Detect Molecules - UU-cellbiology/DoM_Utrecht GitHub Wiki

This is main analysis module detecting and fitting of 2D Gaussian shaped spots on image. It has following parameters:

Detect Particles window

Detection will be performed on whole image, unless some ROI is chosen in ImageJ. In this case only particles inside this ROI would be reported in Results table.
Spots that are close to the borders of an image (less than 3xSD of PSF) would be ignored.

Plugin uses Levenberg–Marquardt algorithm to fit 2D Gaussian with offset, minimizing the sum of least squares.

Task

Specifies what kind of job plugin should perform:

  • Detect molecules (no fitting) task will just detect particles on image, but it will not perform fitting of 2D Gaussian. So that Results table will not contain any information about fitting (SD, localization error, etc) only X,Y coordinates of particles and their position within stack. X,Y coordinated are calculated from centroids, so the accuracy is quite good.
  • Detect molecules and fit is default option. It will first detect molecules, perform Gaussian fitting and provide results.
  • Fit detected molecules assumes there is already Results table present with detections in a proper format. This option is handy if detection is performed in some other plugin (for example, ComDet) and only fitting is required.

PSF standard deviation

The estimated standard deviation (width) of Gaussian in X and Y of Point Spread Function (PSF) of your microscope. Note, that this value must be provided in pixels of the original image. It does not have to be precise, it is used just as an initial fitting parameter and to optimize detection. If you don't know its value, you can read "How to quickly estimate SD of PSF in ImageJ" page to figure it out.

Intensity threshold

Allows the filtering of particles based on an estimated Signal-to-Noise ratio (i.e. remove dim particles). For better feeling use "Preview detection.." checkbox.

Pixel size

The physical dimension of one pixel in nanometers. Very important parameter, since all measurements are calculated using this scale. Check the magnification/camera pixel size of your setup or use the imaging of microscopic rulers to get this value.

Number of parallel threads

In short, this parameter defines how much memory plugin will occupy for its analysis. Specifically, if there is a stack of images, at every moment of time it will load to RAM and simultaneously process no more than this number of images from the stack.

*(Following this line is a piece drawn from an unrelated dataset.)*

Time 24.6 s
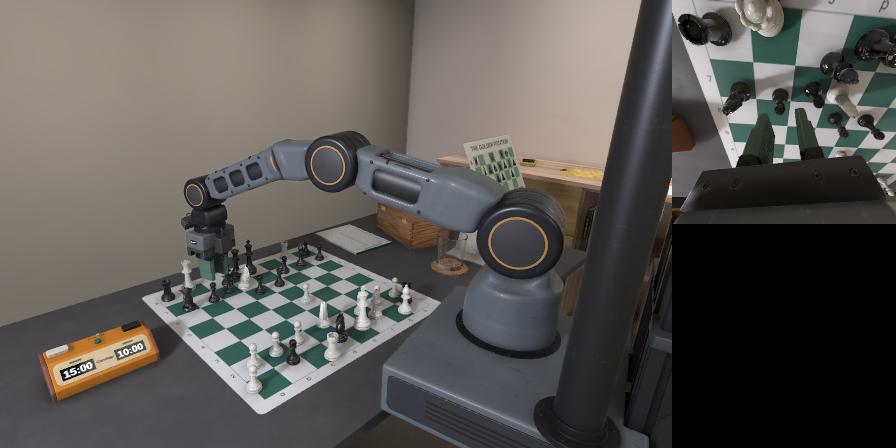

Use small numbers if you have little memory available (50-100 for 512Mb) and large if there is a lot of RAM (1000 for 1-10 GB). Easy to figure out its value empirically. But here is a real example of hard numbers, as illustration. Assume you have a stack of N=10000 images that are 16-bit and have width W=200 and height H=300 pixels. Total size of this image = 10000x200x300x16 bits or 10000x200x300x2 bytes, i.e. ~1.2Gb. If the number of threads is equal to 100 then the plugin will occupy 100x200x300x2 ~ 12 Mb of memory. Actually, it must be multiplied by a factor of 3 (since it reserves more for analysis), so it would be 36 Mb of RAM. Based on these calculations, using all available RAM, the maximum number of threads is estimated. A good initial value is about half of it.

Number of fitting iterations

Defines the maximum number of iterations performed during the fitting of 2D Gaussian to the shape of the individual molecule. From our experience, most of the fittings converge in about 6 iterations. If the quality of a fit is good enough, the plugin will stop earlier and report final numbers in Results table. Specifically, this parameter is the number of iterations in Levenberg–Marquardt algorithm mentioned above.

Mark detected particles in overlay

Adds round circles on top of detected particles to the overlay of analyzed image. Circle's color is green for "true positives" and red for "false positives". For big image stacks can be quite consuming for the memory, reserving some extra for displaying of overlay.

example of overlay marks

Ignore false positives

With this option checked, all "false positives" particles are ignored and not added to Results table.

Preview detection

Allows interactive visualization of detection on-the-spot. You can change PSF standard deviation and Intensity threshold parameters to find values for optimal detection. It support "detection inside ROI", if there is one selected before the start of the plugin.


How does detection works?

In short, detection/fitting scheme is presented on this picture:

detection scheme

First, the image is convoluted with the Gaussian Mexican hat filter with the size provided by the user (PSF standard deviation, see above). Gaussian filter enhances spots of specified size, while the addition of "mexican hat" lobes removes the inhomogeneous background.

On the second stage, the plugin builds a histogram of the convoluted image and fits it with Gaussian to find a threshold. Gaussian fit estimates noise and average background value, i.e. majority of pixels at the image. From this, the threshold value of 3*SD (from fitting) is calculated.

Convoluted image is thresholded, some speckles are removed with dilation/erosion operations and so leftover spots are used to calculate centroid x,y on the original image. These values are used as initial parameters for 2D Gaussian fitting on the original image.